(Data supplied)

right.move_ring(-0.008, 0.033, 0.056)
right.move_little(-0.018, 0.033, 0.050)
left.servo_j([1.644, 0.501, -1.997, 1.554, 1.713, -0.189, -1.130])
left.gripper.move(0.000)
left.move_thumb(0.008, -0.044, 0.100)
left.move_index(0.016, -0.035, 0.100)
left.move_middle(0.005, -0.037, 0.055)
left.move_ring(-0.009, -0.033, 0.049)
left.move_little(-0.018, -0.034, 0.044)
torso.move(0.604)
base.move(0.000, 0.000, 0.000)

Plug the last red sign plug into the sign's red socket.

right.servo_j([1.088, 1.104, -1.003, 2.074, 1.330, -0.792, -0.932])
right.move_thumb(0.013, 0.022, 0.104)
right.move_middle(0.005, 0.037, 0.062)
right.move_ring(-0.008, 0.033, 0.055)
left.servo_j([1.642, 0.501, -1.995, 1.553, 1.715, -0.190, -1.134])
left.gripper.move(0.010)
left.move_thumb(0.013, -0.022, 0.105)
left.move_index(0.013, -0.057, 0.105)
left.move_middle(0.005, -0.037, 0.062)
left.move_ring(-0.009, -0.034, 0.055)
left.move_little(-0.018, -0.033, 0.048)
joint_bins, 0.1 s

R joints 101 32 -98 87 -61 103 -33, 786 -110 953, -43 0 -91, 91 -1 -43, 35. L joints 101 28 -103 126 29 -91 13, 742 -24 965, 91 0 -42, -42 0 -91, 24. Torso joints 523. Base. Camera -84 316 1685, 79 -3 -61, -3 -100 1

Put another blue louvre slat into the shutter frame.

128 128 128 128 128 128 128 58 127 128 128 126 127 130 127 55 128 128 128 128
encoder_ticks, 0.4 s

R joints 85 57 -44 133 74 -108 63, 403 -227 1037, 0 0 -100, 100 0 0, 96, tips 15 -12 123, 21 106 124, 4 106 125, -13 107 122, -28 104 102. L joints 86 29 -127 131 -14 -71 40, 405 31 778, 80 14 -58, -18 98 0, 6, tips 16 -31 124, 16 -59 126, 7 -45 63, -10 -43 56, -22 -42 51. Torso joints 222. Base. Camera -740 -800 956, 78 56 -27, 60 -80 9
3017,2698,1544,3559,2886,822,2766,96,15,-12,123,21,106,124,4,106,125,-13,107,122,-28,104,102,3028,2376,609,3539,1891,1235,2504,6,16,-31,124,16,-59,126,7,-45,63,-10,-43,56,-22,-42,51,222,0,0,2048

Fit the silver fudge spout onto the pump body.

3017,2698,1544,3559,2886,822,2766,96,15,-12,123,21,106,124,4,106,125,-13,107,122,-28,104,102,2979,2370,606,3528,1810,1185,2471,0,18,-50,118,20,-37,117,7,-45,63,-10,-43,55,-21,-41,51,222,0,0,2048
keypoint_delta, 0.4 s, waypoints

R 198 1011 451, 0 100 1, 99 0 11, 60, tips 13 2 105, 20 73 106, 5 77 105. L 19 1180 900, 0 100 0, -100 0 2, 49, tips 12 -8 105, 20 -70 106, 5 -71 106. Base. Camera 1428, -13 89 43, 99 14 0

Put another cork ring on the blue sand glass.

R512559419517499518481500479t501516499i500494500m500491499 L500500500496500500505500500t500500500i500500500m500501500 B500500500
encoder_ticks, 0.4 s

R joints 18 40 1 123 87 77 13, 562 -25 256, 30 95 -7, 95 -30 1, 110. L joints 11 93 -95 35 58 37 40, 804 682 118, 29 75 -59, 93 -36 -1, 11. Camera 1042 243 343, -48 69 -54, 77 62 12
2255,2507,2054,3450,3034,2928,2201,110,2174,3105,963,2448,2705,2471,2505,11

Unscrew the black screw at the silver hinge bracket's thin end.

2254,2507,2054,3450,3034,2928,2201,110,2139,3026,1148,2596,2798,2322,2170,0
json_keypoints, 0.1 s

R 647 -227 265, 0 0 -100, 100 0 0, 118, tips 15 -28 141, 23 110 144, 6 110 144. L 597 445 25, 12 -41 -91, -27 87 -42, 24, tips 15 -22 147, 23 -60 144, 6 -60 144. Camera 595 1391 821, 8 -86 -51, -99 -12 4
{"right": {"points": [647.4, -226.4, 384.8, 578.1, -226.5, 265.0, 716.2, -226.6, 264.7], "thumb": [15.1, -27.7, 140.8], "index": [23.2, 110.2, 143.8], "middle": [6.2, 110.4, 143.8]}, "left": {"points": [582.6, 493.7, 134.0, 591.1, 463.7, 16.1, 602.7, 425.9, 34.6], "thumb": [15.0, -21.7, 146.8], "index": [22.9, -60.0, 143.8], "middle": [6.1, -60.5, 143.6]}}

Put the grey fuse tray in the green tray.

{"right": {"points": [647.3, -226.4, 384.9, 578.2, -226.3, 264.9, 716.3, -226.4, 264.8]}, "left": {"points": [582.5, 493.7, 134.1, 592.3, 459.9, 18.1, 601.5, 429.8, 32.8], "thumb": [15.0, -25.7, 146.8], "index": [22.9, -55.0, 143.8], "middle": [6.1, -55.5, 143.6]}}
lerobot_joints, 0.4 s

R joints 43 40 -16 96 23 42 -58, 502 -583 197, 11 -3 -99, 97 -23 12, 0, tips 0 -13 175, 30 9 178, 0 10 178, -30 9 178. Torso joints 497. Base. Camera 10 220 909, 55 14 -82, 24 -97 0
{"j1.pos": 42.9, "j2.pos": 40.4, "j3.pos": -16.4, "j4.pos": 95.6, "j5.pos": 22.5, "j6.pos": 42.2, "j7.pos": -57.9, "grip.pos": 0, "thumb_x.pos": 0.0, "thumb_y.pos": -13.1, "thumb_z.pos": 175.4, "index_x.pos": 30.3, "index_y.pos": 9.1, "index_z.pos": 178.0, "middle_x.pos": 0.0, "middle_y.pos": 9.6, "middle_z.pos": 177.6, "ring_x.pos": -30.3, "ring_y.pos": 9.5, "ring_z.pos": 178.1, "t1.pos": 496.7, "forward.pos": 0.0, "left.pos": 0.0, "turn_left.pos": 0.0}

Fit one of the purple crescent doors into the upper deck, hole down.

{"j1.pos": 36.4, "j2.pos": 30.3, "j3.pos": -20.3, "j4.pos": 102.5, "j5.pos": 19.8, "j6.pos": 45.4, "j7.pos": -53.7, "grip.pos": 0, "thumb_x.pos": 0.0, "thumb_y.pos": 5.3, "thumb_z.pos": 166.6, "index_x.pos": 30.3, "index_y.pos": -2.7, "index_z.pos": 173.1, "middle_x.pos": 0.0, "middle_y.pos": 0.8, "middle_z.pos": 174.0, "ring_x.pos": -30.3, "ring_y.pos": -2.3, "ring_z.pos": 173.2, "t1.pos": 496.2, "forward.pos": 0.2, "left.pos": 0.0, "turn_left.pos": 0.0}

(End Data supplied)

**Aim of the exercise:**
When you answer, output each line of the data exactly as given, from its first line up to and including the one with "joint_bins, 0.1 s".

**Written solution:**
right.move_ring(-0.008, 0.033, 0.056)
right.move_little(-0.018, 0.033, 0.050)
left.servo_j([1.644, 0.501, -1.997, 1.554, 1.713, -0.189, -1.130])
left.gripper.move(0.000)
left.move_thumb(0.008, -0.044, 0.100)
left.move_index(0.016, -0.035, 0.100)
left.move_middle(0.005, -0.037, 0.055)
left.move_ring(-0.009, -0.033, 0.049)
left.move_little(-0.018, -0.034, 0.044)
torso.move(0.604)
base.move(0.000, 0.000, 0.000)

Plug the last red sign plug into the sign's red socket.

right.servo_j([1.088, 1.104, -1.003, 2.074, 1.330, -0.792, -0.932])
right.move_thumb(0.013, 0.022, 0.104)
right.move_middle(0.005, 0.037, 0.062)
right.move_ring(-0.008, 0.033, 0.055)
left.servo_j([1.642, 0.501, -1.995, 1.553, 1.715, -0.190, -1.134])
left.gripper.move(0.010)
left.move_thumb(0.013, -0.022, 0.105)
left.move_index(0.013, -0.057, 0.105)
left.move_middle(0.005, -0.037, 0.062)
left.move_ring(-0.009, -0.034, 0.055)
left.move_little(-0.018, -0.033, 0.048)
joint_bins, 0.1 s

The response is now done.